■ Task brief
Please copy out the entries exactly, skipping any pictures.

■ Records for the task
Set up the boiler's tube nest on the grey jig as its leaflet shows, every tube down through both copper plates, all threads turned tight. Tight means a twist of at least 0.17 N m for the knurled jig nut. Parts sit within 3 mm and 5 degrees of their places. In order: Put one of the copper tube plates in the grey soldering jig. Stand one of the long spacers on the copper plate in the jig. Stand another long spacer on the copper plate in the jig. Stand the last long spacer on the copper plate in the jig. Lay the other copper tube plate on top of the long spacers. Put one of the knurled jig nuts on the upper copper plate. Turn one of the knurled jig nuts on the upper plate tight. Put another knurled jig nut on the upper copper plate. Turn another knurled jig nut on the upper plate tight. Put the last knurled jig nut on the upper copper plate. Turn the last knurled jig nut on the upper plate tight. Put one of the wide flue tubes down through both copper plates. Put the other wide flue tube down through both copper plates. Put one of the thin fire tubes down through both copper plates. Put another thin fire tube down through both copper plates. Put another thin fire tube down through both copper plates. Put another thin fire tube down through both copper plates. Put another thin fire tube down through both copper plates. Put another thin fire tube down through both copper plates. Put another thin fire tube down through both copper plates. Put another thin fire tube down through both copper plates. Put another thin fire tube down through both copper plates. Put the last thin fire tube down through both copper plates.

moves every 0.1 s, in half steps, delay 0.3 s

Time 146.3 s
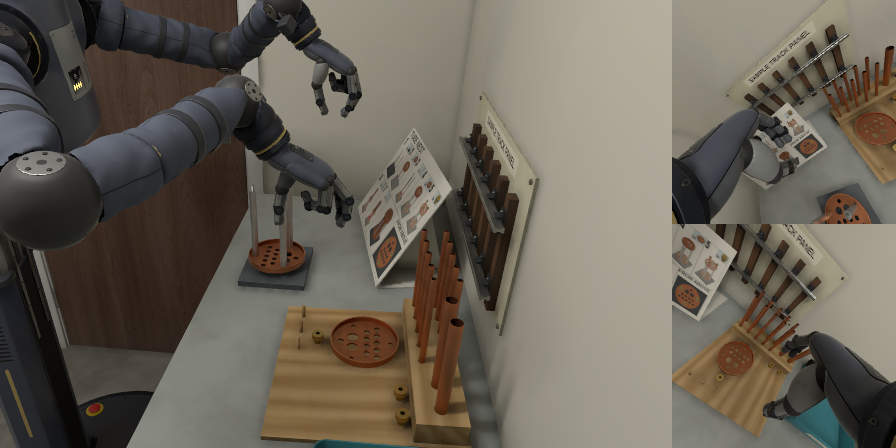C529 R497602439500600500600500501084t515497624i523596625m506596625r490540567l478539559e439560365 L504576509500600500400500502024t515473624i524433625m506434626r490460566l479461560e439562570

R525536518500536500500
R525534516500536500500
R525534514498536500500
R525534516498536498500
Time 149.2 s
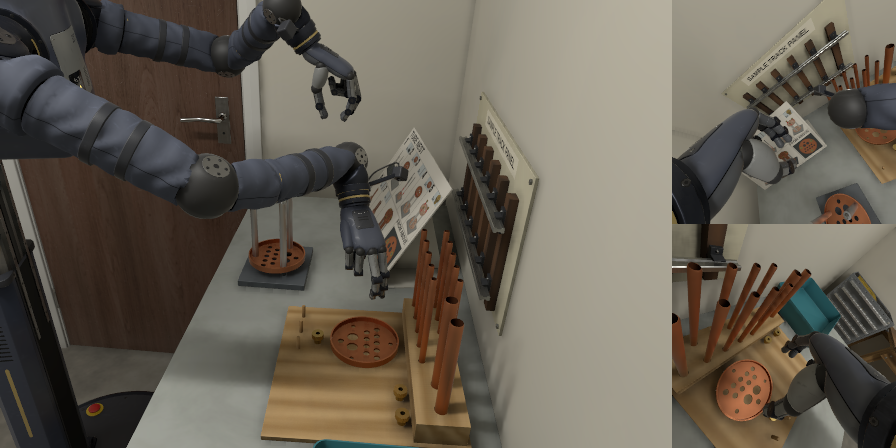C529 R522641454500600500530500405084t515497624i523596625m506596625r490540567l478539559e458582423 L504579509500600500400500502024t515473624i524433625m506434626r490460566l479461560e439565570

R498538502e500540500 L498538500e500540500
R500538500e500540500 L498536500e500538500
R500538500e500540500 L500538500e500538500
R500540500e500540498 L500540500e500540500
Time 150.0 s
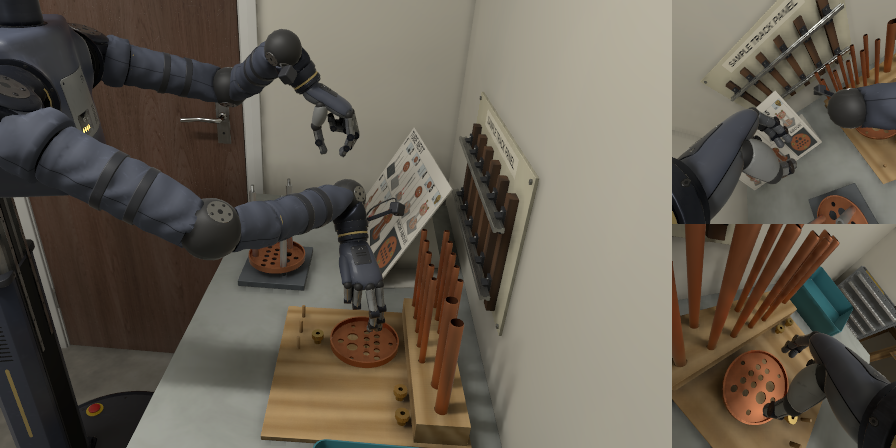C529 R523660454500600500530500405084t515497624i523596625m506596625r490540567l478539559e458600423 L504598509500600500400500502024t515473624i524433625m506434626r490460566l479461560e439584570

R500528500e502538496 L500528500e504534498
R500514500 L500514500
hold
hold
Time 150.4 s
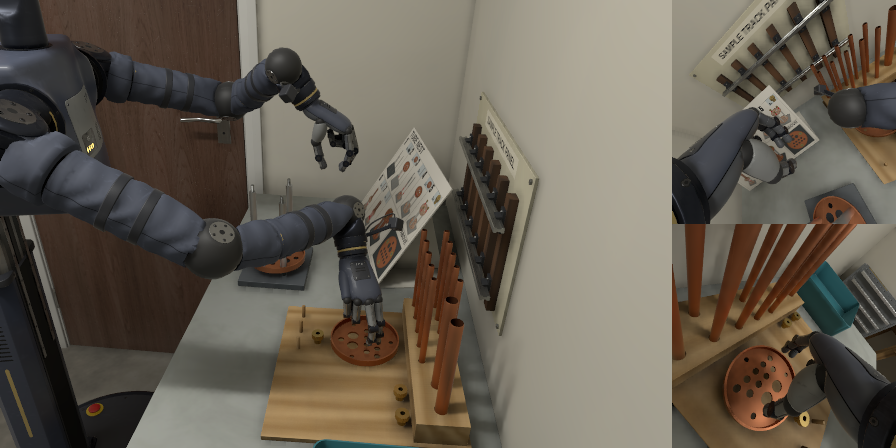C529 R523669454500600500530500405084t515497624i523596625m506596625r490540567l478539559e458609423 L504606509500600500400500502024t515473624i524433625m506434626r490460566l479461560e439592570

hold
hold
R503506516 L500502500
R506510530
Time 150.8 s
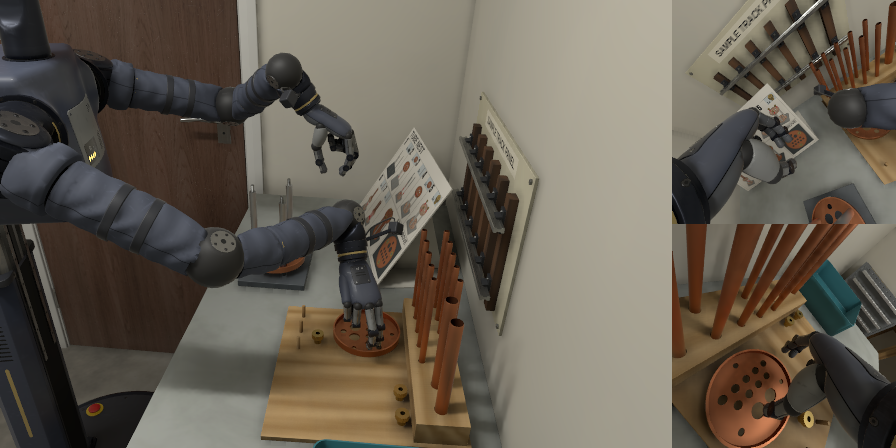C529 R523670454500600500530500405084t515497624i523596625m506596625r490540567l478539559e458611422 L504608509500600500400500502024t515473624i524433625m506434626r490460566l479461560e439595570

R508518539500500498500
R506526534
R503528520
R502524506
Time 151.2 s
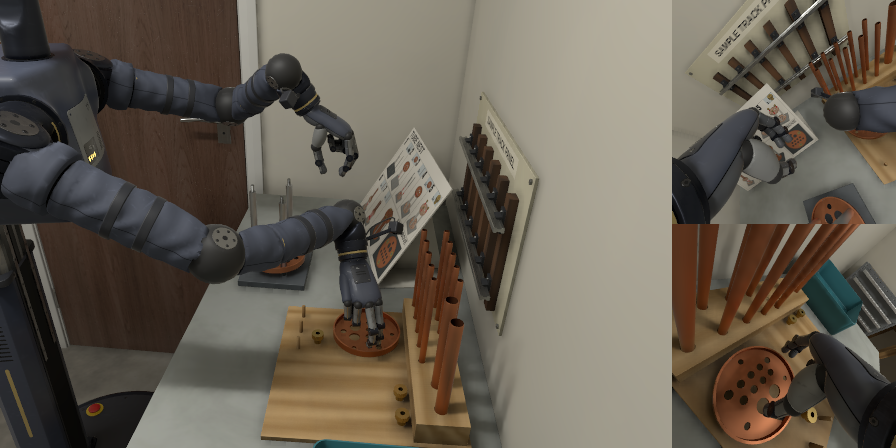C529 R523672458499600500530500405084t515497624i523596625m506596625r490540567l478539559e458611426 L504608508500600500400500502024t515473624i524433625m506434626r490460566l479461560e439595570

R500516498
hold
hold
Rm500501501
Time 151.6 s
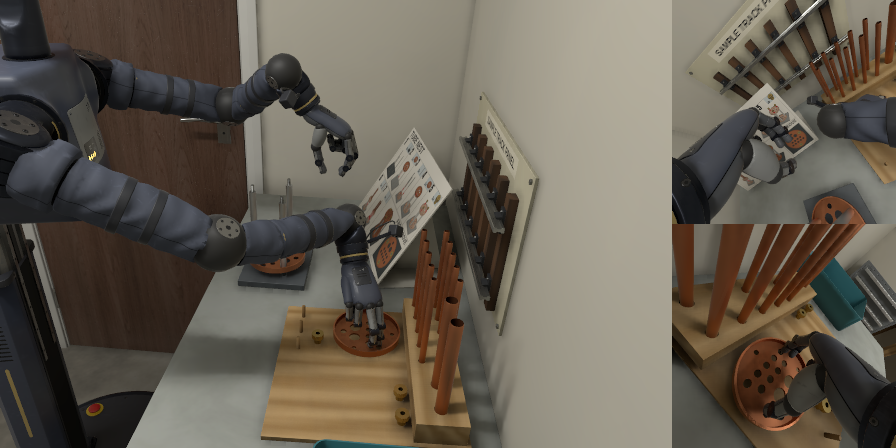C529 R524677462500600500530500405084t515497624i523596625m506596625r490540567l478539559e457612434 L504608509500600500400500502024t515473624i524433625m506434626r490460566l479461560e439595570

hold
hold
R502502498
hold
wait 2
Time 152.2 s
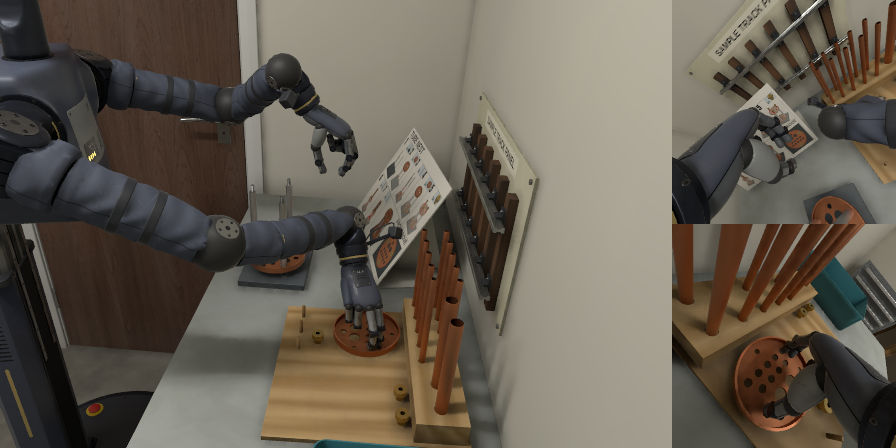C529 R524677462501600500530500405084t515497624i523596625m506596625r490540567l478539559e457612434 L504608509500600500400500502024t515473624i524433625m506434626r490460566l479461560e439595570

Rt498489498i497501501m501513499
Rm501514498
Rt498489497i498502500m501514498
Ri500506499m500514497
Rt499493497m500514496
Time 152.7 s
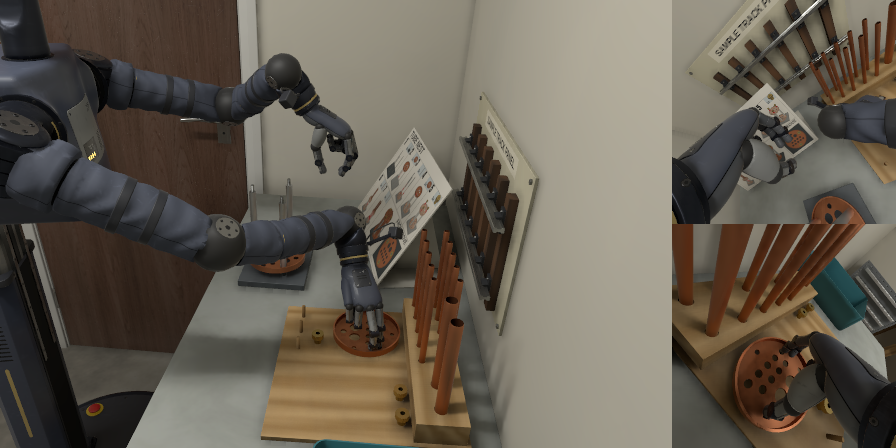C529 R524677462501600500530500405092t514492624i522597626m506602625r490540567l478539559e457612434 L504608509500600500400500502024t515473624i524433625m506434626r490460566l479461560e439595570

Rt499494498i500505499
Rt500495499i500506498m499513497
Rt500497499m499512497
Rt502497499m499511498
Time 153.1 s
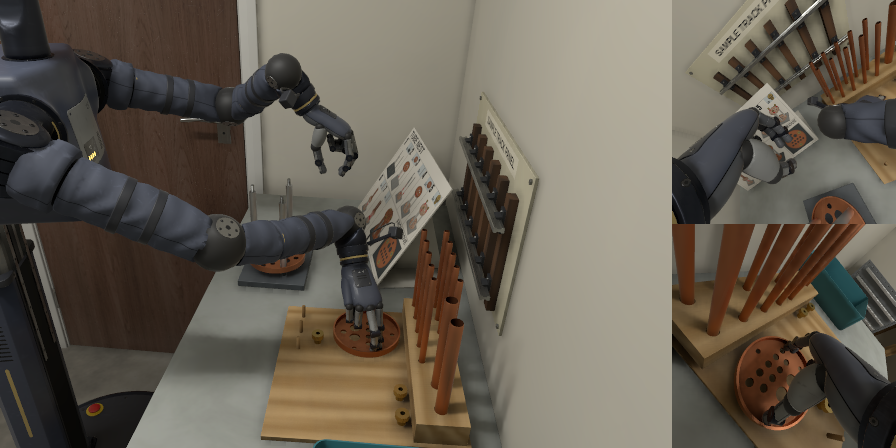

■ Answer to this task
Set up the boiler's tube nest on the grey jig as its leaflet shows, every tube down through both copper plates, all threads turned tight. Tight means a twist of at least 0.17 N m for the knurled jig nut. Parts sit within 3 mm and 5 degrees of their places. In order: Put one of the copper tube plates in the grey soldering jig. Stand one of the long spacers on the copper plate in the jig. Stand another long spacer on the copper plate in the jig. Stand the last long spacer on the copper plate in the jig. Lay the other copper tube plate on top of the long spacers. Put one of the knurled jig nuts on the upper copper plate. Turn one of the knurled jig nuts on the upper plate tight. Put another knurled jig nut on the upper copper plate. Turn another knurled jig nut on the upper plate tight. Put the last knurled jig nut on the upper copper plate. Turn the last knurled jig nut on the upper plate tight. Put one of the wide flue tubes down through both copper plates. Put the other wide flue tube down through both copper plates. Put one of the thin fire tubes down through both copper plates. Put another thin fire tube down through both copper plates. Put another thin fire tube down through both copper plates. Put another thin fire tube down through both copper plates. Put another thin fire tube down through both copper plates. Put another thin fire tube down through both copper plates. Put another thin fire tube down through both copper plates. Put another thin fire tube down through both copper plates. Put another thin fire tube down through both copper plates. Put the last thin fire tube down through both copper plates.

moves every 0.1 s, in half steps, delay 0.3 s

Time 146.3 s
C529 R497602439500600500600500501084t515497624i523596625m506596625r490540567l478539559e439560365 L504576509500600500400500502024t515473624i524433625m506434626r490460566l479461560e439562570

R525536518500536500500
R525534516500536500500
R525534514498536500500
R525534516498536498500
Time 149.2 s
C529 R522641454500600500530500405084t515497624i523596625m506596625r490540567l478539559e458582423 L504579509500600500400500502024t515473624i524433625m506434626r490460566l479461560e439565570

R498538502e500540500 L498538500e500540500
R500538500e500540500 L498536500e500538500
R500538500e500540500 L500538500e500538500
R500540500e500540498 L500540500e500540500
Time 150.0 s
C529 R523660454500600500530500405084t515497624i523596625m506596625r490540567l478539559e458600423 L504598509500600500400500502024t515473624i524433625m506434626r490460566l479461560e439584570

R500528500e502538496 L500528500e504534498
R500514500 L500514500
hold
hold
Time 150.4 s
C529 R523669454500600500530500405084t515497624i523596625m506596625r490540567l478539559e458609423 L504606509500600500400500502024t515473624i524433625m506434626r490460566l479461560e439592570

hold
hold
R503506516 L500502500
R506510530
Time 150.8 s
C529 R523670454500600500530500405084t515497624i523596625m506596625r490540567l478539559e458611422 L504608509500600500400500502024t515473624i524433625m506434626r490460566l479461560e439595570

R508518539500500498500
R506526534
R503528520
R502524506
Time 151.2 s
C529 R523672458499600500530500405084t515497624i523596625m506596625r490540567l478539559e458611426 L504608508500600500400500502024t515473624i524433625m506434626r490460566l479461560e439595570

R500516498
hold
hold
Rm500501501
Time 151.6 s
C529 R524677462500600500530500405084t515497624i523596625m506596625r490540567l478539559e457612434 L504608509500600500400500502024t515473624i524433625m506434626r490460566l479461560e439595570

hold
hold
R502502498
hold
wait 2
Time 152.2 s
C529 R524677462501600500530500405084t515497624i523596625m506596625r490540567l478539559e457612434 L504608509500600500400500502024t515473624i524433625m506434626r490460566l479461560e439595570

Rt498489498i497501501m501513499
Rm501514498
Rt498489497i498502500m501514498
Ri500506499m500514497
Rt499493497m500514496
Time 152.7 s
C529 R524677462501600500530500405092t514492624i522597626m506602625r490540567l478539559e457612434 L504608509500600500400500502024t515473624i524433625m506434626r490460566l479461560e439595570

Rt499494498i500505499
Rt500495499i500506498m499513497
Rt500497499m499512497
Rt502497499m499511498
Time 153.1 s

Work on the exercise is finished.